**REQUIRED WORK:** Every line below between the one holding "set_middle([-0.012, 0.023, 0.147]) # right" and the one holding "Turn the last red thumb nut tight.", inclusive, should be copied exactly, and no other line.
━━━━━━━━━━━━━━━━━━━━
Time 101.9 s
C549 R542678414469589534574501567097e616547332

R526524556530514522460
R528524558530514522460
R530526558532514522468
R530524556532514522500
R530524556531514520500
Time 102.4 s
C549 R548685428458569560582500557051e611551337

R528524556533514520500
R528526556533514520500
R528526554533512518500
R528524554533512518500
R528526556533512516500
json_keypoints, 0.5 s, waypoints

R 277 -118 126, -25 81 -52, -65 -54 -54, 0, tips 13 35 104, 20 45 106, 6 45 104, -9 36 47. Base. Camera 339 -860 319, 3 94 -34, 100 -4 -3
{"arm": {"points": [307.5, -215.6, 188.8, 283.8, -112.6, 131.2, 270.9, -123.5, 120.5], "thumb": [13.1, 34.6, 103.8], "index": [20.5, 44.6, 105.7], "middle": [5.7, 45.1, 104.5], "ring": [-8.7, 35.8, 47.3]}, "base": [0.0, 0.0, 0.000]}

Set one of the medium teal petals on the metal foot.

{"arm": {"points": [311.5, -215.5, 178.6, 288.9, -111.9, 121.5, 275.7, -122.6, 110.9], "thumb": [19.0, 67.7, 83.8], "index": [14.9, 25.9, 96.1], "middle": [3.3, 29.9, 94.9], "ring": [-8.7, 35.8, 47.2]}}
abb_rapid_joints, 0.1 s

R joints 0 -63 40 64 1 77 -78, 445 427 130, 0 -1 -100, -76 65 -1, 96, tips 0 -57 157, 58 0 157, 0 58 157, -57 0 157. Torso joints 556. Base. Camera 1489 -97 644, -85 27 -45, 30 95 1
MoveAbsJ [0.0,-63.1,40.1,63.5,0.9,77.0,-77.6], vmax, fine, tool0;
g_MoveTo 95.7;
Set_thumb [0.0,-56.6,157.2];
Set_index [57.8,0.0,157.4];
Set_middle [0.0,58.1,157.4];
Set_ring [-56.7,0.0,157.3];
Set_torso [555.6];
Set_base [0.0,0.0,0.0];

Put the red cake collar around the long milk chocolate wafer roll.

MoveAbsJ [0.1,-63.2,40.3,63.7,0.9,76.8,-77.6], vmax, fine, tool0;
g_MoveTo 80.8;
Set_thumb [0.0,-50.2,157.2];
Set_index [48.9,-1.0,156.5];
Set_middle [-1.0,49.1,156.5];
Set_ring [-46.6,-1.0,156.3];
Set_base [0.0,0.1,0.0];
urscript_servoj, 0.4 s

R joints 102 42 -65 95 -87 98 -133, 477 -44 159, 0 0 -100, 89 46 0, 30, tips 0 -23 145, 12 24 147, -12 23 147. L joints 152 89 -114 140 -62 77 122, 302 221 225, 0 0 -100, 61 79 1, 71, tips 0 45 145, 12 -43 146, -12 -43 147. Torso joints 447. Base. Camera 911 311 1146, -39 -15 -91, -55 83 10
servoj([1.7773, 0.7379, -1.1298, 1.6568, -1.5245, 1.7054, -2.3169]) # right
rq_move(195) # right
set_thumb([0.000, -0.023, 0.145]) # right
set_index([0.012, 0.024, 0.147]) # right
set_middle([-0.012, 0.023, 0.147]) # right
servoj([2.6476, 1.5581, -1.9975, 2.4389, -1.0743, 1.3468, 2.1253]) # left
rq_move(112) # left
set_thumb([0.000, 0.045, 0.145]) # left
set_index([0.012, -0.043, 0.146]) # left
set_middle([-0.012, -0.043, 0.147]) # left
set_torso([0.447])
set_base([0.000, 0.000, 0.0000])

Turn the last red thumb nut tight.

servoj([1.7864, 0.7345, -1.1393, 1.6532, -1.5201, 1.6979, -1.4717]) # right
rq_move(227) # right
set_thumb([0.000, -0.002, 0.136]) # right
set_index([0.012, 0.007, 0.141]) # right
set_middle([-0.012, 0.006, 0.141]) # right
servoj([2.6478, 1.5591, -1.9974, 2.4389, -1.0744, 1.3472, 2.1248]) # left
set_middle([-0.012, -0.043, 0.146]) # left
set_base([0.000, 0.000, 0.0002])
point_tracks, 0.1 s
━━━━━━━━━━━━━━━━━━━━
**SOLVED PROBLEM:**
set_middle([-0.012, 0.023, 0.147]) # right
servoj([2.6476, 1.5581, -1.9975, 2.4389, -1.0743, 1.3468, 2.1253]) # left
rq_move(112) # left
set_thumb([0.000, 0.045, 0.145]) # left
set_index([0.012, -0.043, 0.146]) # left
set_middle([-0.012, -0.043, 0.147]) # left
set_torso([0.447])
set_base([0.000, 0.000, 0.0000])

Turn the last red thumb nut tight.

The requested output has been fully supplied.